Bonapartist - History

History

Bonapartism had its followers from 1815 forward among those who never accepted the defeat at Waterloo or the Congress of Vienna. Napoleon I's death in exile on Saint Helena in 1821 only transferred the allegiance of many of these persons to other members of his family; however, particularly after the death of Napoleon's son, the Duke of Reichstadt (known to Bonapartists as Napoleon II), there were several different members of the family on whom the Bonapartist hopes rested.

The disturbances of 1848 gave this group hope. Bonapartism as an ideology of politically neutral French peasants and workers (EJ Hobsbawm) was essential in the election of Napoleon I's nephew Louis Napoleon Bonaparte as President of the Second Republic, and gave him the political support necessary for his 1852 discarding of the constitution and proclaiming the Second Empire. Louis Napoleon Bonaparte assumed the title Napoleon III to acknowledge the brief reign of Napoleon's son Napoleon II at the end of the Hundred Days in 1815.

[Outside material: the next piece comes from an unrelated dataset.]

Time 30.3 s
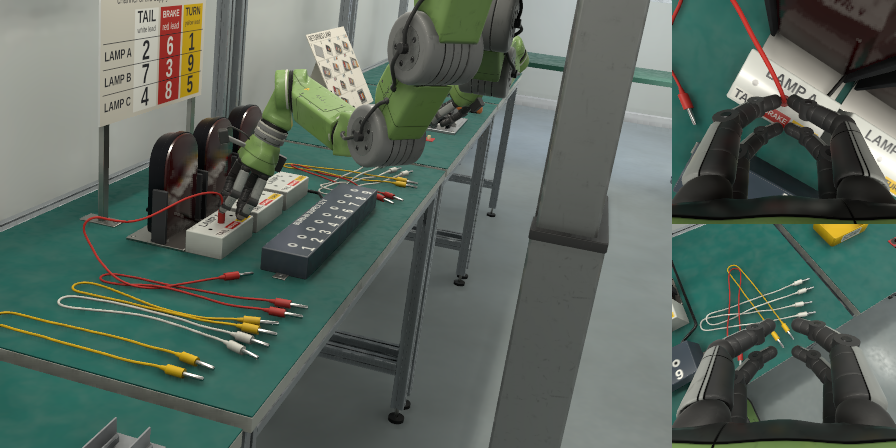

In 1870, the French National Assembly forced Napoleon III to sign a declaration of war that led France to a disastrous defeat at the hands of Prussia in the Franco-Prussian War. The emperor surrendered himself to the Prussians and their German allies to avoid further bloodshed at the Battle of Sedan (1870), and went into exile after a parliamentary coup created the Third Republic.

Afterwards, Bonapartists continued to aspire and to agitate for another member of the family to be placed on the throne. However, from 1871 forward, they competed with Monarchist groups that favoured the restoration of the family of Louis-Philippe, King of the French (1830–1848) (the Orléanists), and with those who favoured the restoration of the House of Bourbon, the traditional French royal family (Legitimists). The strength of these three factions combined was almost undoubtedly greater than that of the Republicans of the era, but as the three proved to be irreconcilable on the choice of who should be the new French monarch, Monarchist fervor eventually waned and the French Republic became more or less a permanent facet of French life; Bonapartism was slowly relegated to being the civic faith of a few romantics as more of a hobby than a practical political philosophy. The death knell for Bonapartism was probably sounded when Eugène Bonaparte, the only son of Napoleon III, was killed in action while serving as a British Army officer in Zululand in 1879. Thereafter Bonapartism ceased to be a significant political force.

The current head of the family is the Prince Napoleon great-great-great-grandson of Napoleon I's brother Jérôme Bonaparte, Jean-Christophe Napoléon (born 1986). There are no remaining descendants in male line from any other of Napoleon's brothers, and no serious political movement that aims to restore any of these men to the imperial throne of France.